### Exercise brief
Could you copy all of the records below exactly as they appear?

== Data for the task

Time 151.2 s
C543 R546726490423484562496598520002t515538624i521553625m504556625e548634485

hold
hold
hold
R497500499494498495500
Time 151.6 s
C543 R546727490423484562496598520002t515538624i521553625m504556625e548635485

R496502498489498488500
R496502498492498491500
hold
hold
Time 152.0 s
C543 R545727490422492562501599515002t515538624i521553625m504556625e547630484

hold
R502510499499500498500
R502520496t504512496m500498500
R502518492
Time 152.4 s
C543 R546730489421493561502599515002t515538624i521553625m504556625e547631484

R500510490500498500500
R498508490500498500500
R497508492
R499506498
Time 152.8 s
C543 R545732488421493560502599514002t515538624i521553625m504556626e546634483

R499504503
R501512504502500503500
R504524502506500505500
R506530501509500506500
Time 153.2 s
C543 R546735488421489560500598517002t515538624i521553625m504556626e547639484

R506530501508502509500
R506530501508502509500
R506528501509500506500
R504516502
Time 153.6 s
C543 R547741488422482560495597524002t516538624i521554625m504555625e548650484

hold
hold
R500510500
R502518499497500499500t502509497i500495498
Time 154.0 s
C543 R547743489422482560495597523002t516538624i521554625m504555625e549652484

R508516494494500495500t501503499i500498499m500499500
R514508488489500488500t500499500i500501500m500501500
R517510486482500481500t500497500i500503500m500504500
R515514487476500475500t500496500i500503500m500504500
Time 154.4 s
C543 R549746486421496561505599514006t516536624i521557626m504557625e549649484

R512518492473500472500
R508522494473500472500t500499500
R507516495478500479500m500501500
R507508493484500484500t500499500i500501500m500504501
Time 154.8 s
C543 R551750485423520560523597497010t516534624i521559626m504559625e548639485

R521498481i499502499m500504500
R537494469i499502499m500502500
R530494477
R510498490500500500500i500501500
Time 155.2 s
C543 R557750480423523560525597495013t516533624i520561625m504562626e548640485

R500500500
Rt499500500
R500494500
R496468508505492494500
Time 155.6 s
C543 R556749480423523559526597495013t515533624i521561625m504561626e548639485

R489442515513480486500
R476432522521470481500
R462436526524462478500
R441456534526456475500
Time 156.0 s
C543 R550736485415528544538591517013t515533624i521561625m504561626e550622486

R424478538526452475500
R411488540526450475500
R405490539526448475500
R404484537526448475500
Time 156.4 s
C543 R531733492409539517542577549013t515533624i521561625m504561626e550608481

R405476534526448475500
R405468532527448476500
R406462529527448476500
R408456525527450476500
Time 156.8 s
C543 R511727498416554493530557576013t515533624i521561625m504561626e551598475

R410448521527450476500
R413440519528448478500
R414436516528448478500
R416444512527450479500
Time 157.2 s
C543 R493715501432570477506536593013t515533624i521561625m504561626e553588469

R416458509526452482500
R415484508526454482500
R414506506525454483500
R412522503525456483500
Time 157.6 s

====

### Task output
Time 151.2 s
C543 R546726490423484562496598520002t515538624i521553625m504556625e548634485

hold
hold
hold
R497500499494498495500
Time 151.6 s
C543 R546727490423484562496598520002t515538624i521553625m504556625e548635485

R496502498489498488500
R496502498492498491500
hold
hold
Time 152.0 s
C543 R545727490422492562501599515002t515538624i521553625m504556625e547630484

hold
R502510499499500498500
R502520496t504512496m500498500
R502518492
Time 152.4 s
C543 R546730489421493561502599515002t515538624i521553625m504556625e547631484

R500510490500498500500
R498508490500498500500
R497508492
R499506498
Time 152.8 s
C543 R545732488421493560502599514002t515538624i521553625m504556626e546634483

R499504503
R501512504502500503500
R504524502506500505500
R506530501509500506500
Time 153.2 s
C543 R546735488421489560500598517002t515538624i521553625m504556626e547639484

R506530501508502509500
R506530501508502509500
R506528501509500506500
R504516502
Time 153.6 s
C543 R547741488422482560495597524002t516538624i521554625m504555625e548650484

hold
hold
R500510500
R502518499497500499500t502509497i500495498
Time 154.0 s
C543 R547743489422482560495597523002t516538624i521554625m504555625e549652484

R508516494494500495500t501503499i500498499m500499500
R514508488489500488500t500499500i500501500m500501500
R517510486482500481500t500497500i500503500m500504500
R515514487476500475500t500496500i500503500m500504500
Time 154.4 s
C543 R549746486421496561505599514006t516536624i521557626m504557625e549649484

R512518492473500472500
R508522494473500472500t500499500
R507516495478500479500m500501500
R507508493484500484500t500499500i500501500m500504501
Time 154.8 s
C543 R551750485423520560523597497010t516534624i521559626m504559625e548639485

R521498481i499502499m500504500
R537494469i499502499m500502500
R530494477
R510498490500500500500i500501500
Time 155.2 s
C543 R557750480423523560525597495013t516533624i520561625m504562626e548640485

R500500500
Rt499500500
R500494500
R496468508505492494500
Time 155.6 s
C543 R556749480423523559526597495013t515533624i521561625m504561626e548639485

R489442515513480486500
R476432522521470481500
R462436526524462478500
R441456534526456475500
Time 156.0 s
C543 R550736485415528544538591517013t515533624i521561625m504561626e550622486

R424478538526452475500
R411488540526450475500
R405490539526448475500
R404484537526448475500
Time 156.4 s
C543 R531733492409539517542577549013t515533624i521561625m504561626e550608481

R405476534526448475500
R405468532527448476500
R406462529527448476500
R408456525527450476500
Time 156.8 s
C543 R511727498416554493530557576013t515533624i521561625m504561626e551598475

R410448521527450476500
R413440519528448478500
R414436516528448478500
R416444512527450479500
Time 157.2 s
C543 R493715501432570477506536593013t515533624i521561625m504561626e553588469

R416458509526452482500
R415484508526454482500
R414506506525454483500
R412522503525456483500
Time 157.6 s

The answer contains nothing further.